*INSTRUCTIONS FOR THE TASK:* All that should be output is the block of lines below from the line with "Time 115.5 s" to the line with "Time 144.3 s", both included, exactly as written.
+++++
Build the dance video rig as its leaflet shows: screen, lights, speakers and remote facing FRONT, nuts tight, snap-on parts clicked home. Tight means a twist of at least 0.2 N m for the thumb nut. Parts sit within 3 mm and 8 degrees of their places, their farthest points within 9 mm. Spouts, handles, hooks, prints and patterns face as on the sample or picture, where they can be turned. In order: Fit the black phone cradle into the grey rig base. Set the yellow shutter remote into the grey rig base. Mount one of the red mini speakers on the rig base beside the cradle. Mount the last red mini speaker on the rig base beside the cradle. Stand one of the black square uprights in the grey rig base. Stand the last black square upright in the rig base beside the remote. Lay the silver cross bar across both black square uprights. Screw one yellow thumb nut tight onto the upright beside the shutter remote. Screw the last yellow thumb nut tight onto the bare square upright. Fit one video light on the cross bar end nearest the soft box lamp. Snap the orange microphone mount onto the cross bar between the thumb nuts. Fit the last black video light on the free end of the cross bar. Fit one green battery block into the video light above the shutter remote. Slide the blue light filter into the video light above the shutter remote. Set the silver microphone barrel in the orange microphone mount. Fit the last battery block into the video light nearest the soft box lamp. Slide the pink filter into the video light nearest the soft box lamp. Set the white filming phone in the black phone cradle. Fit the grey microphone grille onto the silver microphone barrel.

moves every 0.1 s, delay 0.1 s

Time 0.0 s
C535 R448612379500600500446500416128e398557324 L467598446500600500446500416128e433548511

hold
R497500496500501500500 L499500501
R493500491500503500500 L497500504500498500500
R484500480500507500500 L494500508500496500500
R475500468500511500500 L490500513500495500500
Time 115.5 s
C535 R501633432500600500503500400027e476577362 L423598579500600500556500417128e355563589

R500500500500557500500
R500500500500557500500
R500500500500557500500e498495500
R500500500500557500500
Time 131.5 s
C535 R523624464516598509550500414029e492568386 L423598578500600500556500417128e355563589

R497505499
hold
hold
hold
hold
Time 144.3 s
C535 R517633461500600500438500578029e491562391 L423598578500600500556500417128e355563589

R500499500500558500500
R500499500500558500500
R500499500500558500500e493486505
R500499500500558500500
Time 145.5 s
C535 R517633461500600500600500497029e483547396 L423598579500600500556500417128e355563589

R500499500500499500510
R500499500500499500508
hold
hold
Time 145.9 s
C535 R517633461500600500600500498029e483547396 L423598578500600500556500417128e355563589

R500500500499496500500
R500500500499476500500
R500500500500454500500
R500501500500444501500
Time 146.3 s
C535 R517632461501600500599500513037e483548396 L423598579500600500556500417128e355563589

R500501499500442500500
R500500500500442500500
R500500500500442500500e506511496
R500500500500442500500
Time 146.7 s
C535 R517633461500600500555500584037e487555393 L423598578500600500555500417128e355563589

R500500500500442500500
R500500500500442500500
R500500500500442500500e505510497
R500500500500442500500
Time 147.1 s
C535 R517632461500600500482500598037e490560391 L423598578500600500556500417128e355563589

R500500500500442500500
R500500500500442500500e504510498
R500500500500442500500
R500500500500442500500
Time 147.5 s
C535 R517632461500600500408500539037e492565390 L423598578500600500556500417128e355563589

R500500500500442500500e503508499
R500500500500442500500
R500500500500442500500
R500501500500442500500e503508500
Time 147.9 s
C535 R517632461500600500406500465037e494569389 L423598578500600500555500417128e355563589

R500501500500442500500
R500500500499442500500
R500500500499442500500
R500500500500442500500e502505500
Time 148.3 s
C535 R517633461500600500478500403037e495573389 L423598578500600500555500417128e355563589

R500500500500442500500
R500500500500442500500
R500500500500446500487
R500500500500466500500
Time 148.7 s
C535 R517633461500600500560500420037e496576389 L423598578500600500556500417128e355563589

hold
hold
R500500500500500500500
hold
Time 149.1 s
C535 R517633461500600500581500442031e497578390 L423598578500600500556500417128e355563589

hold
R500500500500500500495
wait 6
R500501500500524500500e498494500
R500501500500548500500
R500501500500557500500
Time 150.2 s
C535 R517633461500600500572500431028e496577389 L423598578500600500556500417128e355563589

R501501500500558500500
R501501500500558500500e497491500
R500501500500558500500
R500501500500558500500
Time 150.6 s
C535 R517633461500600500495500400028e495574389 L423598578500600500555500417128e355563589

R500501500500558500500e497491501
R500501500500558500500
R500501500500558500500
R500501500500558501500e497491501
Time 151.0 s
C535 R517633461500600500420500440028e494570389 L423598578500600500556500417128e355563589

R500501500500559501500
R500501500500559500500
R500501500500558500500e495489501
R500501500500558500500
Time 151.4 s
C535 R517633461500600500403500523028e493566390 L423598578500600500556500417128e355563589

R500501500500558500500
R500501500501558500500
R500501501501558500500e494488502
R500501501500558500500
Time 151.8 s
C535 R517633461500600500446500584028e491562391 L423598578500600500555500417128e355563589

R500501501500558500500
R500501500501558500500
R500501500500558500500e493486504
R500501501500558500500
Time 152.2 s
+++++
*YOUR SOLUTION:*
Time 115.5 s
C535 R501633432500600500503500400027e476577362 L423598579500600500556500417128e355563589

R500500500500557500500
R500500500500557500500
R500500500500557500500e498495500
R500500500500557500500
Time 131.5 s
C535 R523624464516598509550500414029e492568386 L423598578500600500556500417128e355563589

R497505499
hold
hold
hold
hold
Time 144.3 s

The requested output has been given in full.